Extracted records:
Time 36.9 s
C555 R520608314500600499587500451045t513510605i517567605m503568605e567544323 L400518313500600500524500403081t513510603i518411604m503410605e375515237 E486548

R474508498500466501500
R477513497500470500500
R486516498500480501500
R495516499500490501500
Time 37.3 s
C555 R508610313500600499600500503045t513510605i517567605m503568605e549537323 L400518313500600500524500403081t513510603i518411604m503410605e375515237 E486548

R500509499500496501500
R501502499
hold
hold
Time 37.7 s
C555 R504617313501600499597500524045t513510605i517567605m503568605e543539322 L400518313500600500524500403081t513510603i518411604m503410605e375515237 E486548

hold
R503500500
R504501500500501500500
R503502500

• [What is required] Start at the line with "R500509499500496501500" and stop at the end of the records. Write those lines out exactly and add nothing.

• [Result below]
R500509499500496501500
R501502499
hold
hold
Time 37.7 s
C555 R504617313501600499597500524045t513510605i517567605m503568605e543539322 L400518313500600500524500403081t513510603i518411604m503410605e375515237 E486548

hold
R503500500
R504501500500501500500
R503502500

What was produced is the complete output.